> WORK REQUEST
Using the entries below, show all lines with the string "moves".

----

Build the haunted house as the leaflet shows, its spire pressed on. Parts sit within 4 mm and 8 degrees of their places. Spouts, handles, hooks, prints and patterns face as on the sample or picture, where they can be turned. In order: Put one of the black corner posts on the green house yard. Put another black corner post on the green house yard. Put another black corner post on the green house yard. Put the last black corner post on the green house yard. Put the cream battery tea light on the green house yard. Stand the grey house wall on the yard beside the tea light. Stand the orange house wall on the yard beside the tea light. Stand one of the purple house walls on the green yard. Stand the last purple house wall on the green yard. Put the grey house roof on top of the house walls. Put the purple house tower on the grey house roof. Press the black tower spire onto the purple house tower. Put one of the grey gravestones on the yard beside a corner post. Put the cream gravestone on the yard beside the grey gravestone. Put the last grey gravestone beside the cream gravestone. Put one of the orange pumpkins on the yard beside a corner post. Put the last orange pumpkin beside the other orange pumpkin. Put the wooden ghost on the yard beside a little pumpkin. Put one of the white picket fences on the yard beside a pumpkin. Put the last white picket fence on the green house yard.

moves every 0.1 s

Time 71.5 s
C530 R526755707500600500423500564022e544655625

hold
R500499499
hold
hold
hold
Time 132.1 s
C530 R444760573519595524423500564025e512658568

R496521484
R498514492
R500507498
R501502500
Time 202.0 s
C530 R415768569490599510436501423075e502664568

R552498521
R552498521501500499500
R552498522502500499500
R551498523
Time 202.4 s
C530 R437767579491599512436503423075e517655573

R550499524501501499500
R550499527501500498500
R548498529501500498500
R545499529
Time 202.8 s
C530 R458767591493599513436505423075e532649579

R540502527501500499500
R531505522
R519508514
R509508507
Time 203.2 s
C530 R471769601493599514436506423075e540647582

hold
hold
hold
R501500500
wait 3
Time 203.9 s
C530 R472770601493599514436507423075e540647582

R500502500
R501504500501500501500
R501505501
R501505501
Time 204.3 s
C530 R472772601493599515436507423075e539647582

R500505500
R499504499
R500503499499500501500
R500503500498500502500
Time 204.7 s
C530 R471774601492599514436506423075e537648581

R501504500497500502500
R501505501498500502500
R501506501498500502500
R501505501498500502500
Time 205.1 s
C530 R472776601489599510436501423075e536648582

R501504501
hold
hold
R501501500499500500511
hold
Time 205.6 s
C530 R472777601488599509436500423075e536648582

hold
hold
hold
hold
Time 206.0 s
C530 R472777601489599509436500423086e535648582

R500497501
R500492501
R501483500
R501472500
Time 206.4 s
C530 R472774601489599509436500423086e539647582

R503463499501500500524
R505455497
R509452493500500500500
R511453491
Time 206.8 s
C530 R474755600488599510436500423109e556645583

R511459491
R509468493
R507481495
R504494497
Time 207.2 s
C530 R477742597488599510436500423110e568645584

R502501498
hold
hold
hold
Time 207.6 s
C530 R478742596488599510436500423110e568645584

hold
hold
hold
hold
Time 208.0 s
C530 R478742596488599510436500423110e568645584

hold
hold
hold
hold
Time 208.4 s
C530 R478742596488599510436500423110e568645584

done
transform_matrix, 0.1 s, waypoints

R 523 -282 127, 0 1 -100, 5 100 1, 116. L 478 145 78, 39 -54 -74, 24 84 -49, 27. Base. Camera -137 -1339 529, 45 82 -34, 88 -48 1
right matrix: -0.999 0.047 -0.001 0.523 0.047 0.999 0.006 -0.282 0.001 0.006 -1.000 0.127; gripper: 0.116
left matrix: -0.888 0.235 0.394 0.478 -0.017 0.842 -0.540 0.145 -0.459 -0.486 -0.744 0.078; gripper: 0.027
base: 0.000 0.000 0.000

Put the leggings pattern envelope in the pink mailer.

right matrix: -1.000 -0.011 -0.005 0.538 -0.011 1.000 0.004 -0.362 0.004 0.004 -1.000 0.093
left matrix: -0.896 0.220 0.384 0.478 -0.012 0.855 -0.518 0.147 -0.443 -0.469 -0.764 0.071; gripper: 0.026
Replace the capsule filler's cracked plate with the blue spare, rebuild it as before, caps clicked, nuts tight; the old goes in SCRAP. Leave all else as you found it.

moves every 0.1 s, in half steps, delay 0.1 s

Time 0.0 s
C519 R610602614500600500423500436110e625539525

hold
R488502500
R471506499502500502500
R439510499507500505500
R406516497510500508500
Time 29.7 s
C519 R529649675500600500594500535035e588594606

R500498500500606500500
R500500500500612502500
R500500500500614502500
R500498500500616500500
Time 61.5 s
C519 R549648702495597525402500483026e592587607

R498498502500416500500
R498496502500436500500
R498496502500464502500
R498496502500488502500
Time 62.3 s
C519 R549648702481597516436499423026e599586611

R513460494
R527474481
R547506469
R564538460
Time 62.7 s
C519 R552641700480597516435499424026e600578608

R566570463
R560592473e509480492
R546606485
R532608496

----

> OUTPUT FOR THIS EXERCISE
moves every 0.1 s
moves every 0.1 s, in half steps, delay 0.1 s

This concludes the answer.